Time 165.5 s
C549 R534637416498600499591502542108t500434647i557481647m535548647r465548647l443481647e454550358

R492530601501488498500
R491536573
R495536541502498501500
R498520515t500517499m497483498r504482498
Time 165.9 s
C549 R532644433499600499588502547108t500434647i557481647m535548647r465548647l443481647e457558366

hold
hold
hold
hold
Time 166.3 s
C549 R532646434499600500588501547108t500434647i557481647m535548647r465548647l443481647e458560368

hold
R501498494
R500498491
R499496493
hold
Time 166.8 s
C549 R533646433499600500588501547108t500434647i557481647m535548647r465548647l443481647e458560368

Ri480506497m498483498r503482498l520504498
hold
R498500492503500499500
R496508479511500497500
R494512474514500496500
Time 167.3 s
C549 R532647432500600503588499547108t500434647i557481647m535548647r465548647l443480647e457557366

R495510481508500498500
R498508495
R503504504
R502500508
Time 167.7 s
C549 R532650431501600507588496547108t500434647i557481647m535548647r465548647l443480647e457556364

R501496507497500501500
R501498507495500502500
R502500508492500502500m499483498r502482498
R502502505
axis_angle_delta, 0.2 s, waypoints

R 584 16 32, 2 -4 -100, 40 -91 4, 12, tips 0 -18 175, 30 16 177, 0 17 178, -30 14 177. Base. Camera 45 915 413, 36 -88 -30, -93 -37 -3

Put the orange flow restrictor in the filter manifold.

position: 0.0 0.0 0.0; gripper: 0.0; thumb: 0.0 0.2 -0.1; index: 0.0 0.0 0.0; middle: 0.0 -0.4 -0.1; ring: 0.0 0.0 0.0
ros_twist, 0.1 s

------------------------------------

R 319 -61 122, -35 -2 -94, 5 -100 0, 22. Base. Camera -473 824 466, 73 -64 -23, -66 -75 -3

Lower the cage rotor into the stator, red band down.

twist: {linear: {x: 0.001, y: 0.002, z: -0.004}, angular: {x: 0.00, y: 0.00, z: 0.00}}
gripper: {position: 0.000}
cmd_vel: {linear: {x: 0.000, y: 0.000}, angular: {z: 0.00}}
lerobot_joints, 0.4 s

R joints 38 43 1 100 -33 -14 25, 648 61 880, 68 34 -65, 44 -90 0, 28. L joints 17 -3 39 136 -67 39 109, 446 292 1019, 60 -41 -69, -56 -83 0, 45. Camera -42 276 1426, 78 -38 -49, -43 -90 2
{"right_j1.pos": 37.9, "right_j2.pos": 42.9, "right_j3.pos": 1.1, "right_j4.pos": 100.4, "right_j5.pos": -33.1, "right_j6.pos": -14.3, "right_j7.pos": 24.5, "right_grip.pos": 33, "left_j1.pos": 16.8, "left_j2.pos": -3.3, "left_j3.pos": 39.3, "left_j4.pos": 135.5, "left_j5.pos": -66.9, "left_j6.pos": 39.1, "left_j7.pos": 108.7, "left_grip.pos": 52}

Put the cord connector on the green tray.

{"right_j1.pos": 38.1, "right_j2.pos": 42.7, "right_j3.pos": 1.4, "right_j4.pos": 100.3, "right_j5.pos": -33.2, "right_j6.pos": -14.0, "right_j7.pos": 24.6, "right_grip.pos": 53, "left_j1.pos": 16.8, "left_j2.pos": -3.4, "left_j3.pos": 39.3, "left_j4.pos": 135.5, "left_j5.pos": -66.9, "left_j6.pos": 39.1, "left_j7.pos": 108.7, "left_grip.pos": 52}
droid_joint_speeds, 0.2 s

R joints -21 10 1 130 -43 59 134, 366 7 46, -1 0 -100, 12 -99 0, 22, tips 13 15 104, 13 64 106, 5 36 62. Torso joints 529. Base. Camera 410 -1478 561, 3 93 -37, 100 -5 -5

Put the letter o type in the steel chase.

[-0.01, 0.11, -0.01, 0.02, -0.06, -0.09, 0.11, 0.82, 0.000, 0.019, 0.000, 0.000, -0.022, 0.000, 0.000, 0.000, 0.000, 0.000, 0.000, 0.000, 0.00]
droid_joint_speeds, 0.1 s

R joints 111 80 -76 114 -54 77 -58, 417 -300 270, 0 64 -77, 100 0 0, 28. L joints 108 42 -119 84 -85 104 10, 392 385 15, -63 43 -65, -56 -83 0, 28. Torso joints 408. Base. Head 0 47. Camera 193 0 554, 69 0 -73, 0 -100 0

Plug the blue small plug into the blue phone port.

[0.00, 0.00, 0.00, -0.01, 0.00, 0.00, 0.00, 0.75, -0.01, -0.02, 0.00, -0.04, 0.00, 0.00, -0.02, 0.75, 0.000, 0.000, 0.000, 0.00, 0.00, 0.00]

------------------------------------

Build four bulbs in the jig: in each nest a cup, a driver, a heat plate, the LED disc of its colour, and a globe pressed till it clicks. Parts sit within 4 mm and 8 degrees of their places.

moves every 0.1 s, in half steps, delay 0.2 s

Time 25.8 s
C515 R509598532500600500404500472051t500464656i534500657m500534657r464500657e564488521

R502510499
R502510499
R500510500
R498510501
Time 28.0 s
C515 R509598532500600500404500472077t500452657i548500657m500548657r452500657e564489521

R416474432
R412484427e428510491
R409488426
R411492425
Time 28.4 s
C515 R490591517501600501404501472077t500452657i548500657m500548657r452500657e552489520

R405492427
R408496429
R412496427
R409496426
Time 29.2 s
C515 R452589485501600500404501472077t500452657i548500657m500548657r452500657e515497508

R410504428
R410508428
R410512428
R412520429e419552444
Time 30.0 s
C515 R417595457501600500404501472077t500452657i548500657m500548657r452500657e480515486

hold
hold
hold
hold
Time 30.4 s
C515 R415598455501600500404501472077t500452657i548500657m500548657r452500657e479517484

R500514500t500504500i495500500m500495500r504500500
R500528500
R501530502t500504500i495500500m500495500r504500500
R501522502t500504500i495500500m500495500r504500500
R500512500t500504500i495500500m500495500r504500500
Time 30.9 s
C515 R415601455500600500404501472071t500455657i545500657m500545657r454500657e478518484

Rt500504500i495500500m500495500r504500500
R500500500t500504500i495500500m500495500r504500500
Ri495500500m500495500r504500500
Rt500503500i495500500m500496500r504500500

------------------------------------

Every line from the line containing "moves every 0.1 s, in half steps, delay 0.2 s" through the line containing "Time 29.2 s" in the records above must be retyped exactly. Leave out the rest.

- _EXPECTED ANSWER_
moves every 0.1 s, in half steps, delay 0.2 s

Time 25.8 s
C515 R509598532500600500404500472051t500464656i534500657m500534657r464500657e564488521

R502510499
R502510499
R500510500
R498510501
Time 28.0 s
C515 R509598532500600500404500472077t500452657i548500657m500548657r452500657e564489521

R416474432
R412484427e428510491
R409488426
R411492425
Time 28.4 s
C515 R490591517501600501404501472077t500452657i548500657m500548657r452500657e552489520

R405492427
R408496429
R412496427
R409496426
Time 29.2 s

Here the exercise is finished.